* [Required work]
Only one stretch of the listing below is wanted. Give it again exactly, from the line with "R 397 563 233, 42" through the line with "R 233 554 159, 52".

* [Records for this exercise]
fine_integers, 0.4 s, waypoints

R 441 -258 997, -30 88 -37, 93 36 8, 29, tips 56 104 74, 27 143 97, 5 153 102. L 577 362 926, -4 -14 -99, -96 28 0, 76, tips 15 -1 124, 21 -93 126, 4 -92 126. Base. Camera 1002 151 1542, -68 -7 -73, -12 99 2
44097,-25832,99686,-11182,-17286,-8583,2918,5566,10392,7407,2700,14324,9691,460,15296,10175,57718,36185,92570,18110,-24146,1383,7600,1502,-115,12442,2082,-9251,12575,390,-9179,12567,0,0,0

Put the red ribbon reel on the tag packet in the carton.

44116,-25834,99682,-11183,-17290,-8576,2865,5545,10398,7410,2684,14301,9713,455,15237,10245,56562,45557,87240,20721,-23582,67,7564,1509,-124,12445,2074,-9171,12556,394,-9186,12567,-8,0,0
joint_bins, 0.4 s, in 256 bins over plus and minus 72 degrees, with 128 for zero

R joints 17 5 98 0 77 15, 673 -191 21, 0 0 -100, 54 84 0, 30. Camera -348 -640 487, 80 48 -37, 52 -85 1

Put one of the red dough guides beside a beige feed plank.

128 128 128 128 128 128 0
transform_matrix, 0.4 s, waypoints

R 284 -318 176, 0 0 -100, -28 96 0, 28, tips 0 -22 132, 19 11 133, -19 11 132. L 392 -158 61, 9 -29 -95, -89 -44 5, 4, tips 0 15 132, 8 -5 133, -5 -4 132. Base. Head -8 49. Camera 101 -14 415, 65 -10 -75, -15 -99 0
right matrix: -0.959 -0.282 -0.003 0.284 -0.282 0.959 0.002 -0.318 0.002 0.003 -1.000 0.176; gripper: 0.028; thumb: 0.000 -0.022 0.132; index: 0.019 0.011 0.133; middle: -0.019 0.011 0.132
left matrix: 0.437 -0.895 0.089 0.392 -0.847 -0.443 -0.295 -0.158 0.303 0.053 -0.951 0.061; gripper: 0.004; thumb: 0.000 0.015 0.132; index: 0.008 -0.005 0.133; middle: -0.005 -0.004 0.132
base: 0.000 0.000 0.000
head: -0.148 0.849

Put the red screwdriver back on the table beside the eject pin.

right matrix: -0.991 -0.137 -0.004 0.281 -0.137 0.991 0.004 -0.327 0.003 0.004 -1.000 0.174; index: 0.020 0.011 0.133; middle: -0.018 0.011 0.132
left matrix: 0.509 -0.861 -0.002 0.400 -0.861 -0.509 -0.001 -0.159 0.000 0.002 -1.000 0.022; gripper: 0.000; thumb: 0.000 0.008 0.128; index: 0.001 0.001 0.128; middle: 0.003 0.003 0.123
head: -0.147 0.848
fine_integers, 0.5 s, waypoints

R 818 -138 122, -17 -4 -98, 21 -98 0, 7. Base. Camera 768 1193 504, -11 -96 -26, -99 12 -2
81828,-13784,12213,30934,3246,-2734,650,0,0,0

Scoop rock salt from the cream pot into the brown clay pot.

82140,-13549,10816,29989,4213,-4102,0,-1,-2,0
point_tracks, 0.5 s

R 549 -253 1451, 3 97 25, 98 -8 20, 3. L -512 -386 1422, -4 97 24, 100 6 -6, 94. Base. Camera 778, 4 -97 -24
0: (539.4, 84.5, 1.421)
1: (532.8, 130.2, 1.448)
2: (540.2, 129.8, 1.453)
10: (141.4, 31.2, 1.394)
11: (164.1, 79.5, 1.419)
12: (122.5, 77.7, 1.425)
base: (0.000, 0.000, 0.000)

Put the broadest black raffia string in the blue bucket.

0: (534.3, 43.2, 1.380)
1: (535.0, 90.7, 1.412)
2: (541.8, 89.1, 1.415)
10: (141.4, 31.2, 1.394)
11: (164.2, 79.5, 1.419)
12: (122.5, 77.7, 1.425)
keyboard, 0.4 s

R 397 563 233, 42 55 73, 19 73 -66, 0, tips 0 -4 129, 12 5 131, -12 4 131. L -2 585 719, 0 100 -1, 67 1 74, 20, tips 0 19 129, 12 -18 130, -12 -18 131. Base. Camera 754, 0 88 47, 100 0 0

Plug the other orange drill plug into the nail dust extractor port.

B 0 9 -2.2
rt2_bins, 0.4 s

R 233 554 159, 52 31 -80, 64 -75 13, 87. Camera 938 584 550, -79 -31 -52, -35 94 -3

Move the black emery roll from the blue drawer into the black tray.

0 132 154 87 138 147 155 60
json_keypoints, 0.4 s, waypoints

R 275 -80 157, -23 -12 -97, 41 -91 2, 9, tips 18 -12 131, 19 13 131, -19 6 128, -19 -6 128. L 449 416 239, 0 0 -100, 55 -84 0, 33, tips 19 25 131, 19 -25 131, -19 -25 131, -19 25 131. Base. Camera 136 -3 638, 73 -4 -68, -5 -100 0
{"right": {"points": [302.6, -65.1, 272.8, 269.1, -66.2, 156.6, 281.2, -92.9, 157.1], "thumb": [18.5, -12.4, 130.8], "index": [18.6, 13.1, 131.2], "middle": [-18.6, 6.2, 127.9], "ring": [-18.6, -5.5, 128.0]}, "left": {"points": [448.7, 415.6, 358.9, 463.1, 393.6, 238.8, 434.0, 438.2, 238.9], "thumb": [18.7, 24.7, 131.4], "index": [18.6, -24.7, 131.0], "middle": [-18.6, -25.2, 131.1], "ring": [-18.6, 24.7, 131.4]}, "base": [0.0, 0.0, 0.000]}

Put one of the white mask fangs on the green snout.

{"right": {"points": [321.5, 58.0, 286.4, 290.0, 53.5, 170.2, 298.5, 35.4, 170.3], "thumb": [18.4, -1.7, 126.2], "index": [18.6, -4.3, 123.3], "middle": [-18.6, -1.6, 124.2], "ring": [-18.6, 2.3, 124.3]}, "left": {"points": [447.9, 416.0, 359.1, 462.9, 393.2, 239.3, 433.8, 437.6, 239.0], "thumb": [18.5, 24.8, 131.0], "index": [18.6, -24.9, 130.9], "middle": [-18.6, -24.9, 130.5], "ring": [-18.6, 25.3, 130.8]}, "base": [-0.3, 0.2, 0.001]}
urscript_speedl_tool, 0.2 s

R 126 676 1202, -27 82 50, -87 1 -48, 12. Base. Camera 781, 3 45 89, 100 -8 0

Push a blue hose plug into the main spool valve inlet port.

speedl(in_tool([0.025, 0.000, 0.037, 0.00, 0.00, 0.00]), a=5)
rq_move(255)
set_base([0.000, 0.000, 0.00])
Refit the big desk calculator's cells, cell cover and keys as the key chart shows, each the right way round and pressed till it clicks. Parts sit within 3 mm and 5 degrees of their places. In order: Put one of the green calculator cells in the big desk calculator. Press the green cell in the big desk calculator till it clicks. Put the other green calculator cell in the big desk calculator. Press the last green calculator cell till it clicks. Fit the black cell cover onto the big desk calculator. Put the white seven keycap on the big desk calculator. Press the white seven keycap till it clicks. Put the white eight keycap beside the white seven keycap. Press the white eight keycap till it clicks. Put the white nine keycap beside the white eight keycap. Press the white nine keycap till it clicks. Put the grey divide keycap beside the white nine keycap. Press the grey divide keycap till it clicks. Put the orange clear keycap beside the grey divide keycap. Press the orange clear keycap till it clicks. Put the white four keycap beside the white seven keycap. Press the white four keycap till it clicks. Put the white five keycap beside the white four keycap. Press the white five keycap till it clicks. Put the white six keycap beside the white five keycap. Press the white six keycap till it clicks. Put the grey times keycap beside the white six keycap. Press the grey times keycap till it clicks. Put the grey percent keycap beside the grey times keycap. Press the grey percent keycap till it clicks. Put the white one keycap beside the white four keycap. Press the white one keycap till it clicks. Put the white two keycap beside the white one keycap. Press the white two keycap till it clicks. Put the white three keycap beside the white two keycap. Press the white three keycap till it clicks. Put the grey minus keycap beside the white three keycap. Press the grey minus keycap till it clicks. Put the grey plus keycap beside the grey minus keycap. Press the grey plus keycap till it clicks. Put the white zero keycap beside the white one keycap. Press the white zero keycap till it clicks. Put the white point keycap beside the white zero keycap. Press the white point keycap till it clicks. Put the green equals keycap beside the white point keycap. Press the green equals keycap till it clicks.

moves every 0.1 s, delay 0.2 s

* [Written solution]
R 397 563 233, 42 55 73, 19 73 -66, 0, tips 0 -4 129, 12 5 131, -12 4 131. L -2 585 719, 0 100 -1, 67 1 74, 20, tips 0 19 129, 12 -18 130, -12 -18 131. Base. Camera 754, 0 88 47, 100 0 0

Plug the other orange drill plug into the nail dust extractor port.

B 0 9 -2.2
rt2_bins, 0.4 s

R 233 554 159, 52 31 -80, 64 -75 13, 87. Camera 938 584 550, -79 -31 -52, -35 94 -3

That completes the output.